Monthly Portfolio Report Strategy:
- Value estimates for all 3 properties
- Market statistics for each city
- Rental market comparisons
- Performance trends over time
I'll use caching efficiently and track API usage to minimize costs.
Integration Patterns
Real Estate CRM Integration
User: I have leads interested in Austin properties under $400K. Find suitable options and get market context.
Claude: I'll find suitable Austin properties and provide market context.
[Strategic search and analysis]
Austin Properties Under $400K:
- 5 properties found matching criteria
- Market context: Prices 15% below median
- Rental yields: 6.2-7.1% range
- Market trend: +5.8% appreciation
- Investment grade: Good entry opportunity
Ready for CRM integration with detailed property packets.
Reporting and Analytics
User: Generate a quarterly market report for my real estate clients covering Dallas-Fort Worth
Claude: I'll create a comprehensive DFW quarterly market report.
[Comprehensive data gathering using efficient API calls]

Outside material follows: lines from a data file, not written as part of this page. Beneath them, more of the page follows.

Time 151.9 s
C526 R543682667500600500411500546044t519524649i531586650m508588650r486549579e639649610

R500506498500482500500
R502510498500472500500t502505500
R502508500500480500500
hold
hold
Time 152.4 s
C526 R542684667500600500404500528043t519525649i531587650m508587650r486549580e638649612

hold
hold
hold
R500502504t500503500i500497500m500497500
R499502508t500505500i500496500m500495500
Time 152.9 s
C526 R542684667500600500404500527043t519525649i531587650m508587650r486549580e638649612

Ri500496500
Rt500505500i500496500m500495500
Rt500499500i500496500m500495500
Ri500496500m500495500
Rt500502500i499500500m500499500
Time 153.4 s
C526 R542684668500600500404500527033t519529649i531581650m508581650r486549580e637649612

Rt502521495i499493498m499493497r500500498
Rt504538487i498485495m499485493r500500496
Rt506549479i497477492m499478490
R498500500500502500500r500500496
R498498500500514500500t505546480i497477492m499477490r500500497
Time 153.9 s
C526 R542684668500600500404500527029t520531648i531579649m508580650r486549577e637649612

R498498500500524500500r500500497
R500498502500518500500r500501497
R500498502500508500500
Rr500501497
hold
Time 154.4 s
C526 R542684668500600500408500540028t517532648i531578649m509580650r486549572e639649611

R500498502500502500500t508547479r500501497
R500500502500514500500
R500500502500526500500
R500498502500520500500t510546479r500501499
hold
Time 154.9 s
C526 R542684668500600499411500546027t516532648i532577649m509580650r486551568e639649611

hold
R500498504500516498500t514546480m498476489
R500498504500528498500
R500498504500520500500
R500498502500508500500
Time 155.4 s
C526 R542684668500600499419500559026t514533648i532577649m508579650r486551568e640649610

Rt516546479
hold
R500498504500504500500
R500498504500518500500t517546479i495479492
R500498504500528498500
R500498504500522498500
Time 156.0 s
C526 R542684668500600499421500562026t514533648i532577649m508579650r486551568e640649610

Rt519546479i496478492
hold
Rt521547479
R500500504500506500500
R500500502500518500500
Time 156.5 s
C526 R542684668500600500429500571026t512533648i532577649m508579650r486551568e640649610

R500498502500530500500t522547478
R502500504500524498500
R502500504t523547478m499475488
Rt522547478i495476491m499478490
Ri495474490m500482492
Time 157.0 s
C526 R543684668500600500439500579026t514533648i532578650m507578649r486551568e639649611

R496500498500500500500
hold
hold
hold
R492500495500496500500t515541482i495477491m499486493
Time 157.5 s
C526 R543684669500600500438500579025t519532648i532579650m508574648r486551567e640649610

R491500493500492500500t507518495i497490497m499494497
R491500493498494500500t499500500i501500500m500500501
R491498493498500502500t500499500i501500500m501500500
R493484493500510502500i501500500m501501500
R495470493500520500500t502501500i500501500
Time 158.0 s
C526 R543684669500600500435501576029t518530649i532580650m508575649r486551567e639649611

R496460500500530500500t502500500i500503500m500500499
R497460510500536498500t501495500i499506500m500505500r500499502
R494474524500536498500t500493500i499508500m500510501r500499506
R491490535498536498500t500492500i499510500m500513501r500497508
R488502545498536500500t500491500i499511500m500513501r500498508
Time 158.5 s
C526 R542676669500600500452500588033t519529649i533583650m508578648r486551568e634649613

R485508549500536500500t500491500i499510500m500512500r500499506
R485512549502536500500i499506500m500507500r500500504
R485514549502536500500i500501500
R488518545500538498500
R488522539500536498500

Q4 2024 Dallas-Fort Worth Market Report:
Executive Summary:
- Median home price: $425K (+4.2% QoQ)
- Average rent: $1,950/month (+8.1% QoQ)
- Inventory levels: 3.2 months supply
- Market velocity: 31 days average DOM
Detailed analysis with charts and comparable data ready for client presentation.
Best Practices Summary
Cost Optimization
- Leverage caching - Don't force refresh unnecessarily
- Batch related requests - Get comprehensive data efficiently
- Monitor usage - Track costs with
get_usage_stats
- Use mock API - For testing and development
- Set appropriate limits - Match your Rentcast plan
Performance Optimization
- Cache warming - Pre-load frequently accessed data
- Strategic timing - Respect rate limits
- Error handling - Graceful fallbacks to cached data
- Batch operations - Combine related searches
Data Management
- Regular cache maintenance - Clean expired entries
- Monitor cache hit rates - Optimize for efficiency
- Track API patterns - Understand usage trends
- Validate data freshness - Balance cost vs. accuracy
Security and Reliability
- Secure API key storage - Use environment variables
- Rate limit compliance - Avoid API suspensions
- Error monitoring - Track and resolve issues
- Backup strategies - Cache provides resilience
This comprehensive usage guide should help you maximize the value of the mcrentcast MCP server while minimizing costs and maintaining optimal performance.